The big picture: While executives can be divided on aggressively pushing AI in the office versus letting workers experiment on an individual level, the latest poll shows that bosses are the ones using it most frequently.
By the numbers: The February survey of 23,717 U.S. employees found that regular AI usage is also increasing, with 13% of workers saying they use the tech daily, compared to 12% last quarter and 10% before that.
- But where workers fall on the food chain makes a difference: In organizations that make AI tools available, 67% of leaders said they used AI daily or a few times a week, compared to 52% of managers, 50% of project managers and 46% of individual contributors.

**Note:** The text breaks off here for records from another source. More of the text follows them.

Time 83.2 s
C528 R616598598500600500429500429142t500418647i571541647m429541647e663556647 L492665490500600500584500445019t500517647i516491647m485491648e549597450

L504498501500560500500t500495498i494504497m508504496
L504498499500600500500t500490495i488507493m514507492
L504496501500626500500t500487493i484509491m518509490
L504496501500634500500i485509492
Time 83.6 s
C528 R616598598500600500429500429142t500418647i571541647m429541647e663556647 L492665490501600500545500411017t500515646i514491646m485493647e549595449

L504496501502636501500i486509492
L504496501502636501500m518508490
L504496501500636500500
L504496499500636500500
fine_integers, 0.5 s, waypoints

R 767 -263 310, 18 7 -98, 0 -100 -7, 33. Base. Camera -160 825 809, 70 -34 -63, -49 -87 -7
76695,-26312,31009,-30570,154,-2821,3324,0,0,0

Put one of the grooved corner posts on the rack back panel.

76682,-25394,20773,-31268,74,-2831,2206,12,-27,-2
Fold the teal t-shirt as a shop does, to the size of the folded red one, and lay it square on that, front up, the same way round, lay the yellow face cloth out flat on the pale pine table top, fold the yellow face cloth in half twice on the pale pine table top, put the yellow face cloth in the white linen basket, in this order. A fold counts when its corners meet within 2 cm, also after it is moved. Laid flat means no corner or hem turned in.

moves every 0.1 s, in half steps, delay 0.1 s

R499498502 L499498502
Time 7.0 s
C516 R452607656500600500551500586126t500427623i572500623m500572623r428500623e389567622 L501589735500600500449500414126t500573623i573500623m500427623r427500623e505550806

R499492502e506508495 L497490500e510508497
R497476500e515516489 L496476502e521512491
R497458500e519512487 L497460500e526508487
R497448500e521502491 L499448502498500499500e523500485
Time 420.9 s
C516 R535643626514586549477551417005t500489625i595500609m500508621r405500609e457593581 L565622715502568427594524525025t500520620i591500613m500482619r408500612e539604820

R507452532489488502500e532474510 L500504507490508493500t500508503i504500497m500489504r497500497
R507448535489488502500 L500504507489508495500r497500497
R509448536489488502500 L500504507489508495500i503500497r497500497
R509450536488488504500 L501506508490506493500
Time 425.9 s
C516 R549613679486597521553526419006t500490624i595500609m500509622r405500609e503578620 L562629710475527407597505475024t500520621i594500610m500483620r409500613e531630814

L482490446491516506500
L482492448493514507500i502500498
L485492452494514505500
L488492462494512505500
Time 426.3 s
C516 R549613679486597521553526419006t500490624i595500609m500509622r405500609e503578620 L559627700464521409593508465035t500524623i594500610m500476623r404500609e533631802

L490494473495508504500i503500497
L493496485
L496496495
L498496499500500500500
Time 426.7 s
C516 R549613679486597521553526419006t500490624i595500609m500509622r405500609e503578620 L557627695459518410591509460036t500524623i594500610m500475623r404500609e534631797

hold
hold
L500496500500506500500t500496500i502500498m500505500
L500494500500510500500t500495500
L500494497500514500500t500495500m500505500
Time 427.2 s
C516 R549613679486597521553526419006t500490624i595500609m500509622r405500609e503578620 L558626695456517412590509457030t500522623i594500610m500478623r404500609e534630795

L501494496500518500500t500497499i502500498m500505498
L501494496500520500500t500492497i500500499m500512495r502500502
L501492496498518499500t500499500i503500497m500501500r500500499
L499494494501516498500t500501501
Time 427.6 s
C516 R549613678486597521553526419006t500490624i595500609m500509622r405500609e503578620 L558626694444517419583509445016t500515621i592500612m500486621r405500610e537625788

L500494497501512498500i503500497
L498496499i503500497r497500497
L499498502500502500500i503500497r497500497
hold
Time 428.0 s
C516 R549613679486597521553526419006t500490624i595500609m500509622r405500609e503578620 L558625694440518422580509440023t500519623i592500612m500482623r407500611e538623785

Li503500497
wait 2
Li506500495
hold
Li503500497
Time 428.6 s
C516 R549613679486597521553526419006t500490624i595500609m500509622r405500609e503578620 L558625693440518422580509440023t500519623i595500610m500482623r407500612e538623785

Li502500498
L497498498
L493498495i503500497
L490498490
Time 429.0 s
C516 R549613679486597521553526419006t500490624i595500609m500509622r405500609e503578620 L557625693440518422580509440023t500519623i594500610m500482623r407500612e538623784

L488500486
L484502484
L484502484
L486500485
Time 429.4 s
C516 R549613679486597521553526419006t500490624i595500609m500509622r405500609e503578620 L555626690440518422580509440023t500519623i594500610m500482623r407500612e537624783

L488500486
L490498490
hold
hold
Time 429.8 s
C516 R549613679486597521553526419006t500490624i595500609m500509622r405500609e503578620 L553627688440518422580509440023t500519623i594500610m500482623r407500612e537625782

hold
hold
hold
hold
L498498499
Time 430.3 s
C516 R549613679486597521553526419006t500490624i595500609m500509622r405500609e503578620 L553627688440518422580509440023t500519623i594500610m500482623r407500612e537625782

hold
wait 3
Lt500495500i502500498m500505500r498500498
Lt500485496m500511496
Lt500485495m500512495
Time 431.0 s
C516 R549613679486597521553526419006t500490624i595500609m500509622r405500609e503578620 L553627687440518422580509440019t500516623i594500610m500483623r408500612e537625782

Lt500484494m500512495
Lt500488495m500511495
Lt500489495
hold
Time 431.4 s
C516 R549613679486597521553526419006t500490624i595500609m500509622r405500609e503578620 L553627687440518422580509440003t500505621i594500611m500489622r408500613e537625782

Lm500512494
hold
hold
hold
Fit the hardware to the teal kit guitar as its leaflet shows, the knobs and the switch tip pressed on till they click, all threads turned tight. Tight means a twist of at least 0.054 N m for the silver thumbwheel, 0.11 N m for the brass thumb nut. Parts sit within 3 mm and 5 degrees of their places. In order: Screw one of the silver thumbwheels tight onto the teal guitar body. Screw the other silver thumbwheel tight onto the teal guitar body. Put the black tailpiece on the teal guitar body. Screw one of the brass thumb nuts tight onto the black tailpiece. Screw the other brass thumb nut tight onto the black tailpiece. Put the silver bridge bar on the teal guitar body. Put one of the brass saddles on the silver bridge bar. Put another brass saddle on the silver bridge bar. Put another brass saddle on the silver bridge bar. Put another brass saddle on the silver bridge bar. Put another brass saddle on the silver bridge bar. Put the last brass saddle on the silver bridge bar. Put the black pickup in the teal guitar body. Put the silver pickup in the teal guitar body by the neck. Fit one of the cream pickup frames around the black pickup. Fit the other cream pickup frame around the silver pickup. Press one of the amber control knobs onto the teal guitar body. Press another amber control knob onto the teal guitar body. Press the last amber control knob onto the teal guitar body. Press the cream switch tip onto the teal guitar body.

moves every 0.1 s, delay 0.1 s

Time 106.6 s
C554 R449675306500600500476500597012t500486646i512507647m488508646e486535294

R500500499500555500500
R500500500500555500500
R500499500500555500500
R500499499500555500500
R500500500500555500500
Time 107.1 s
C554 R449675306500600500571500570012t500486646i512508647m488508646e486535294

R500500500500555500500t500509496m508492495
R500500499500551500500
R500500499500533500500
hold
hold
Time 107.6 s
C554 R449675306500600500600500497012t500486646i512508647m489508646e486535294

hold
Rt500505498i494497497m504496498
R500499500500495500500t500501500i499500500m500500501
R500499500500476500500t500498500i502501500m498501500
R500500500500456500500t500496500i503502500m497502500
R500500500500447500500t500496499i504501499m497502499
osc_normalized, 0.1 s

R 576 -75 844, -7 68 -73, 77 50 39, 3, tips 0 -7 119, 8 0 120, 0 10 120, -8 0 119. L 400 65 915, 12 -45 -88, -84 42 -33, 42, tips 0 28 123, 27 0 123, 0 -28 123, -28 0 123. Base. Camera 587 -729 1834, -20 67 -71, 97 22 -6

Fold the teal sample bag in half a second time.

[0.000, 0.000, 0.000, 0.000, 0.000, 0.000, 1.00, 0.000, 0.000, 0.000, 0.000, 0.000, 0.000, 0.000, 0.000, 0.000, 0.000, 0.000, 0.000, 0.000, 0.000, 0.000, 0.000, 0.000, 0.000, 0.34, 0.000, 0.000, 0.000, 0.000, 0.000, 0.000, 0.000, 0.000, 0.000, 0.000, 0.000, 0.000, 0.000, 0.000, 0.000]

- The report says that differences by role "reflect how many mainstream AI tools align with the tasks employees perform," with leaders and managers taking on "desk-based" responsibilities for which such tools can be "readily applied."
What we're watching: Workers' concerns about their jobs being displaced have grown with AI adoption and organizational shifts, Gallup's report notes.
- Across U.S. employees, 18% say it is very or somewhat likely their job would be replaced within the next five years due to new tech and automation.
- Among those who work in organizations that have adopted AI, that share jumps to 23%.
Methodology: These results for the quarterly Gallup workforce studies are based on self-administered web surveys conducted with a random sample of adults. The survey conducted Feb. 4 to 19 was among 23,717 employed U.S. adults with a margin of error of ±0.9 percentage points.